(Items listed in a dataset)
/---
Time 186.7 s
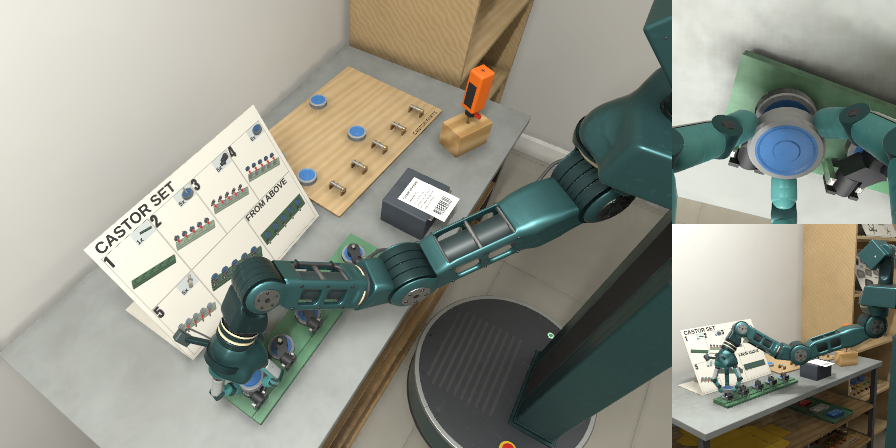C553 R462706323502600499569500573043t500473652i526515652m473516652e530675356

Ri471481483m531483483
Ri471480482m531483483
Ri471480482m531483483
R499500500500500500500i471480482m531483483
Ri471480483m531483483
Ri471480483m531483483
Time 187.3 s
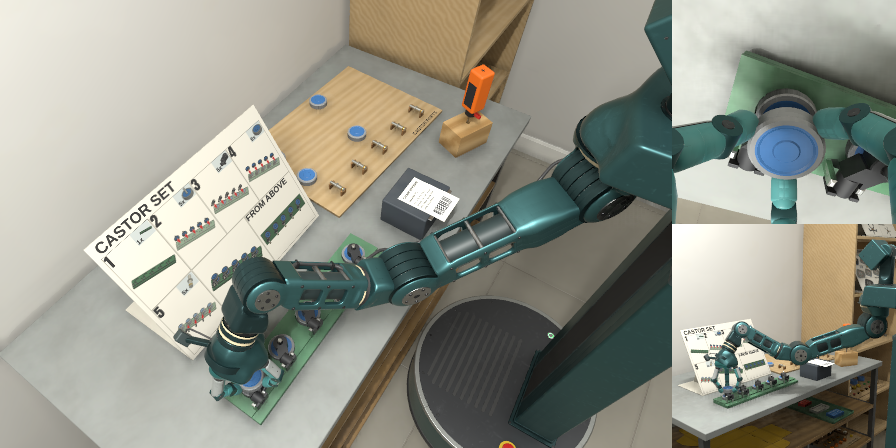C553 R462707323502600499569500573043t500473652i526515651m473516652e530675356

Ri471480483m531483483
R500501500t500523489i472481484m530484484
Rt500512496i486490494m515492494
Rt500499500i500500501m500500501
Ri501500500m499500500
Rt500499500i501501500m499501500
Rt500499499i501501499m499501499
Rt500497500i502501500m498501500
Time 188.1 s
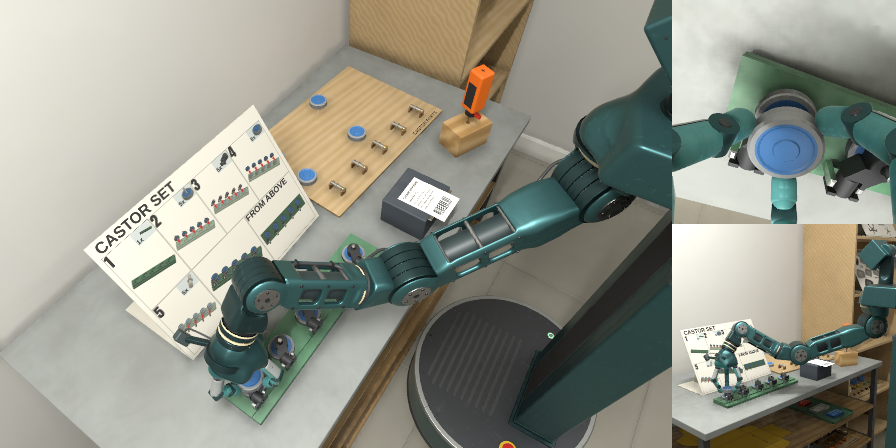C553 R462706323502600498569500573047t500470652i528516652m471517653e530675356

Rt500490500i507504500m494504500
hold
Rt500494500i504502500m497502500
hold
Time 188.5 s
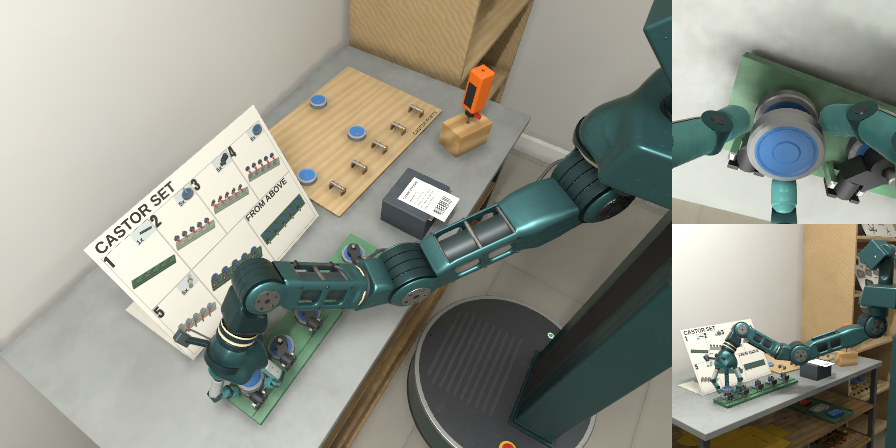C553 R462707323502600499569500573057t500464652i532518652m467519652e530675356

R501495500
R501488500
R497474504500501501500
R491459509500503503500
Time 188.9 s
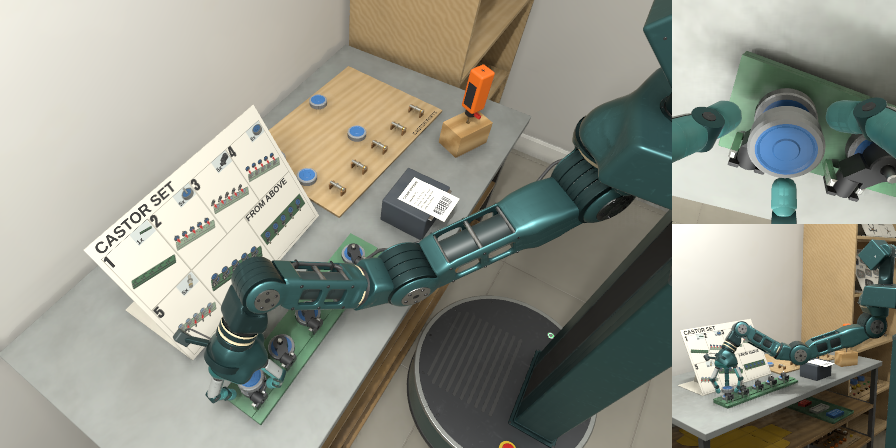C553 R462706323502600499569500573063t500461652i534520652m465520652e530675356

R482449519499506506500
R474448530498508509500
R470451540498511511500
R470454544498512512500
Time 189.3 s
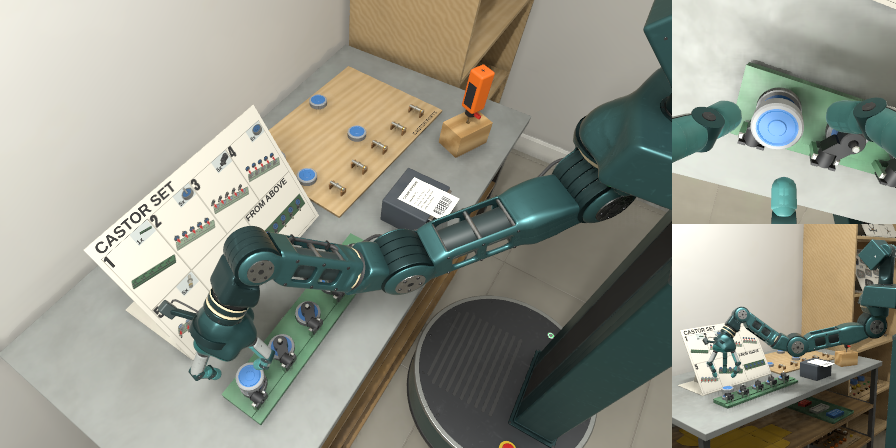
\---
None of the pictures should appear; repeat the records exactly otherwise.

Time 186.7 s
C553 R462706323502600499569500573043t500473652i526515652m473516652e530675356

Ri471481483m531483483
Ri471480482m531483483
Ri471480482m531483483
R499500500500500500500i471480482m531483483
Ri471480483m531483483
Ri471480483m531483483
Time 187.3 s
C553 R462707323502600499569500573043t500473652i526515651m473516652e530675356

Ri471480483m531483483
R500501500t500523489i472481484m530484484
Rt500512496i486490494m515492494
Rt500499500i500500501m500500501
Ri501500500m499500500
Rt500499500i501501500m499501500
Rt500499499i501501499m499501499
Rt500497500i502501500m498501500
Time 188.1 s
C553 R462706323502600498569500573047t500470652i528516652m471517653e530675356

Rt500490500i507504500m494504500
hold
Rt500494500i504502500m497502500
hold
Time 188.5 s
C553 R462707323502600499569500573057t500464652i532518652m467519652e530675356

R501495500
R501488500
R497474504500501501500
R491459509500503503500
Time 188.9 s
C553 R462706323502600499569500573063t500461652i534520652m465520652e530675356

R482449519499506506500
R474448530498508509500
R470451540498511511500
R470454544498512512500
Time 189.3 s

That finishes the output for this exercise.